1. Can we generate and use custom deflate dictionary from a preset of words?
Yes, this can be done. A quick example in python will as below:
import zlib
#Data for compression
hello = b'hello'
#Compress with dictionary
co = zlib.compressobj(wbits=-zlib.MAX_WBITS, zdict=hello)
compress_data = co.compress(hello) + co.flush()
2. Can we send a file without the deflate dictionary and use local one?
Yes, you can send just the data without dictionary. The compressed data is in compress_data
in above example code. However, to decompress you will need the zdict
value passed during compression. Example of how it is decompressed:
hello = b'hello' #for passing to zdict
do = zlib.decompressobj(wbits=-zlib.MAX_WBITS, zdict=hello)

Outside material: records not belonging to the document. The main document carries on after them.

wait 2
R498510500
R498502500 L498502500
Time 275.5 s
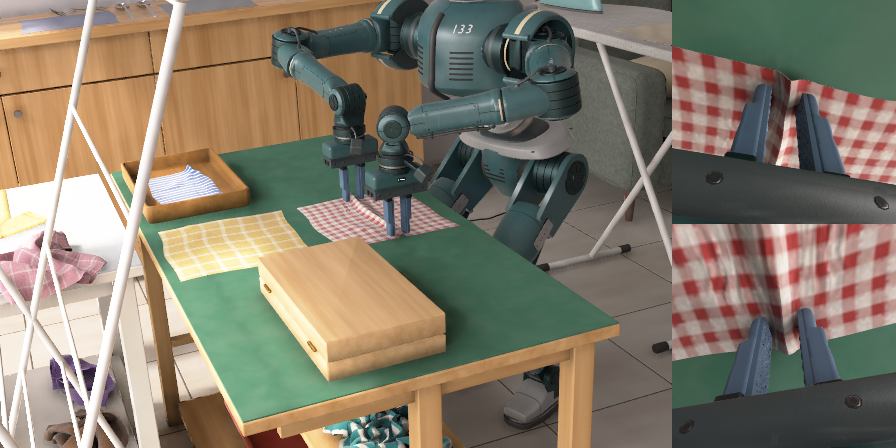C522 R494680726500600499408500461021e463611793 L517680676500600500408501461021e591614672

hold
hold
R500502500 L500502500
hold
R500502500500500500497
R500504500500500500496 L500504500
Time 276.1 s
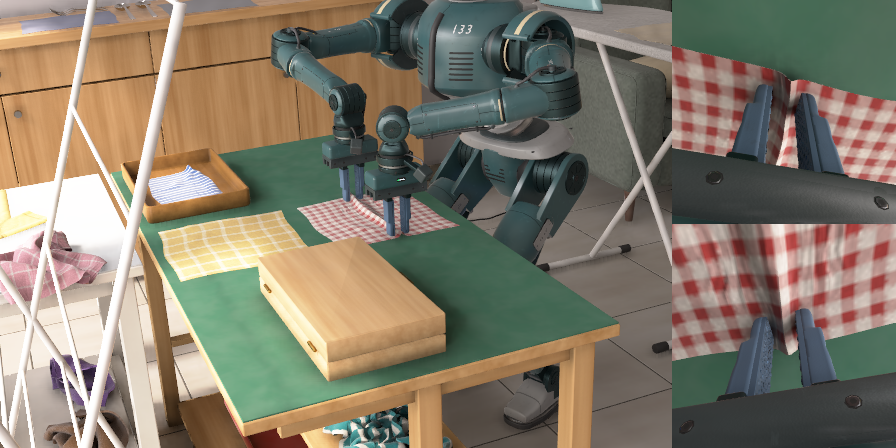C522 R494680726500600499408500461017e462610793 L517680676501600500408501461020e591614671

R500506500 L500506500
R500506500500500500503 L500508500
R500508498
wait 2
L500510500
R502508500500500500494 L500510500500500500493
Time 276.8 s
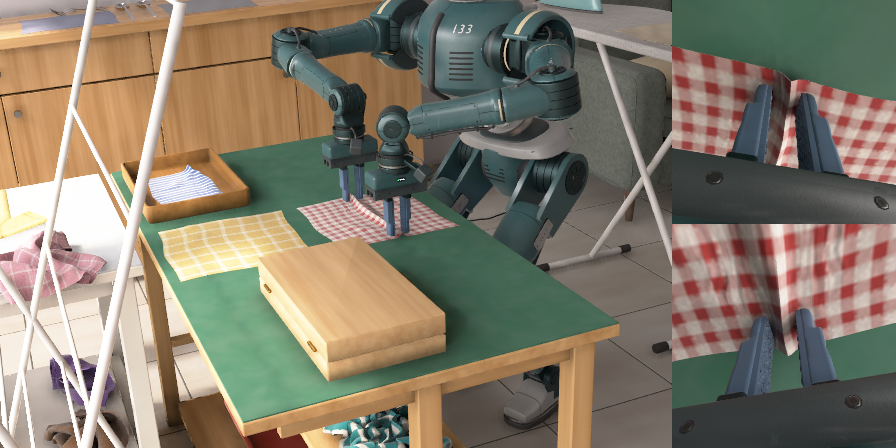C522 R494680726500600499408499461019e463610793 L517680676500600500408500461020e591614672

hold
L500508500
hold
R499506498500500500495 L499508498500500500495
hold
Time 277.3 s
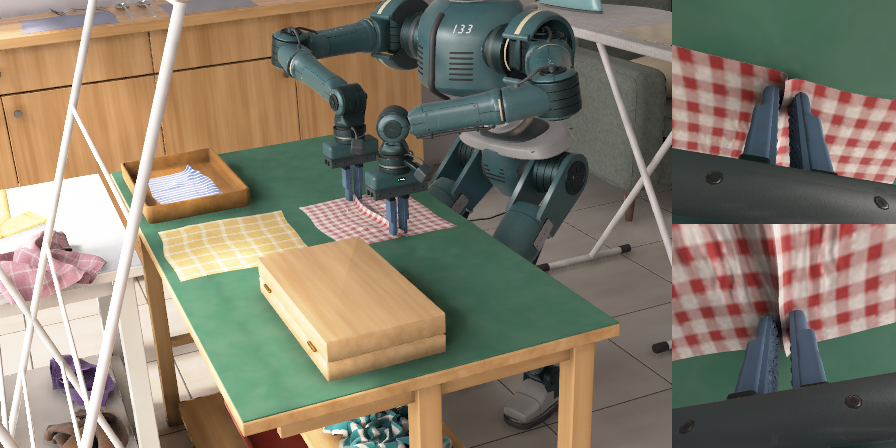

data = do.decompress(compress_data)
A full example code with and without dict data:
import zlib
#Data for compression
hello = b'hello'
#Compression with dictionary
co = zlib.compressobj(wbits=-zlib.MAX_WBITS, zdict=hello)
compress_data = co.compress(hello) + co.flush()
#Compression without dictionary
co_nodict = zlib.compressobj(wbits=-zlib.MAX_WBITS, )
compress_data_nodict = co_nodict.compress(hello) + co_nodict.flush()
#De-compression with dictionary
do = zlib.decompressobj(wbits=-zlib.MAX_WBITS, zdict=hello)
data = do.decompress(compress_data)
#print compressed output when dict used
print(compress_data)
#print compressed output when dict not used
print(compress_data_nodict)
#print decompressed output when dict used
print(data)
Above code doesn't works with unicode data. For unicode data you have to do something as below:
import zlib
#Data for compression
unicode_data = 'റെക്കോർഡ്'
hello = unicode_data.encode('utf-16be')
#Compression with dictionary
co = zlib.compressobj(wbits=-zlib.MAX_WBITS, zdict=hello)
compress_data = co.compress(hello) + co.flush()
...
JS based approach references:
- How to find a good/optimal dictionary for zlib 'setDictionary' when processing a given set of data?
- Compression of data with dictionary using zlib in node.js